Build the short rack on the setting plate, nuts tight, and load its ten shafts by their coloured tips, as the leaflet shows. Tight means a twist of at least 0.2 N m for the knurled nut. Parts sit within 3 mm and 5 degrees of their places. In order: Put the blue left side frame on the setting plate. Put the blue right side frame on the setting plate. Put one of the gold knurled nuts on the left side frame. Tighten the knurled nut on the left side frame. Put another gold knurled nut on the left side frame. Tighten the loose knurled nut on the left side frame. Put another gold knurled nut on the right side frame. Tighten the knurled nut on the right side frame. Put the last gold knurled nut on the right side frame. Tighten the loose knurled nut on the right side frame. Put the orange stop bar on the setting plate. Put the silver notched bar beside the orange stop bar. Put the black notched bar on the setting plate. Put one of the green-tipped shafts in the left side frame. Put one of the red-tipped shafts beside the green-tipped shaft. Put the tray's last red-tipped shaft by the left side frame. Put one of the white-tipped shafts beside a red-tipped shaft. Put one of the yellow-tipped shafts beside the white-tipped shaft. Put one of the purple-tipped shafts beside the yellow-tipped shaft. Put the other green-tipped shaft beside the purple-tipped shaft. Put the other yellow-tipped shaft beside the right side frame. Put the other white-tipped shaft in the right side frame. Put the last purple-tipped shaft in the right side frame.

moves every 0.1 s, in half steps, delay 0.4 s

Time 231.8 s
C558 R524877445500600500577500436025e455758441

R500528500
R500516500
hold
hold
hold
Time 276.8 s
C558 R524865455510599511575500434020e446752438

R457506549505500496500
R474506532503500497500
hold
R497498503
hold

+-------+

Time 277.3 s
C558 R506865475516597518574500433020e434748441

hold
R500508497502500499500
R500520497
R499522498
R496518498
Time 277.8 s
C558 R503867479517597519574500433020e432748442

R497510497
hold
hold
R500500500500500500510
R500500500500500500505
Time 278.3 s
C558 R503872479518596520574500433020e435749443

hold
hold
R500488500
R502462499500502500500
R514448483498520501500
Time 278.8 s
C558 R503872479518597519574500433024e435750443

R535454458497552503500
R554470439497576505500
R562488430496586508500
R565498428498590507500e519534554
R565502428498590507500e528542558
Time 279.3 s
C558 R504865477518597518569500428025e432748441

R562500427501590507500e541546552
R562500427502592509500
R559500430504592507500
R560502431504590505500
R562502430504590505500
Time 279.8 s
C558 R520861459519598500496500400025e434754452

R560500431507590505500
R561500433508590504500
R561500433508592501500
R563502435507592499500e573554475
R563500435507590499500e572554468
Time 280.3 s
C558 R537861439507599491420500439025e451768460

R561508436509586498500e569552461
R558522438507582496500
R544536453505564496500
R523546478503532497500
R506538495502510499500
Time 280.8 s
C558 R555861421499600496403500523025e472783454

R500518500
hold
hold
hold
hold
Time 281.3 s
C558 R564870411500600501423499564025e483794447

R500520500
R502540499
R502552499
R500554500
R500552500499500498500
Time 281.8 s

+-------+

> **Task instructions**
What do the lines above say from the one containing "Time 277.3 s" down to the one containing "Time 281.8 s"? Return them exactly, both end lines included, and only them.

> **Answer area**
Time 277.3 s
C558 R506865475516597518574500433020e434748441

hold
R500508497502500499500
R500520497
R499522498
R496518498
Time 277.8 s
C558 R503867479517597519574500433020e432748442

R497510497
hold
hold
R500500500500500500510
R500500500500500500505
Time 278.3 s
C558 R503872479518596520574500433020e435749443

hold
hold
R500488500
R502462499500502500500
R514448483498520501500
Time 278.8 s
C558 R503872479518597519574500433024e435750443

R535454458497552503500
R554470439497576505500
R562488430496586508500
R565498428498590507500e519534554
R565502428498590507500e528542558
Time 279.3 s
C558 R504865477518597518569500428025e432748441

R562500427501590507500e541546552
R562500427502592509500
R559500430504592507500
R560502431504590505500
R562502430504590505500
Time 279.8 s
C558 R520861459519598500496500400025e434754452

R560500431507590505500
R561500433508590504500
R561500433508592501500
R563502435507592499500e573554475
R563500435507590499500e572554468
Time 280.3 s
C558 R537861439507599491420500439025e451768460

R561508436509586498500e569552461
R558522438507582496500
R544536453505564496500
R523546478503532497500
R506538495502510499500
Time 280.8 s
C558 R555861421499600496403500523025e472783454

R500518500
hold
hold
hold
hold
Time 281.3 s
C558 R564870411500600501423499564025e483794447

R500520500
R502540499
R502552499
R500554500
R500552500499500498500
Time 281.8 s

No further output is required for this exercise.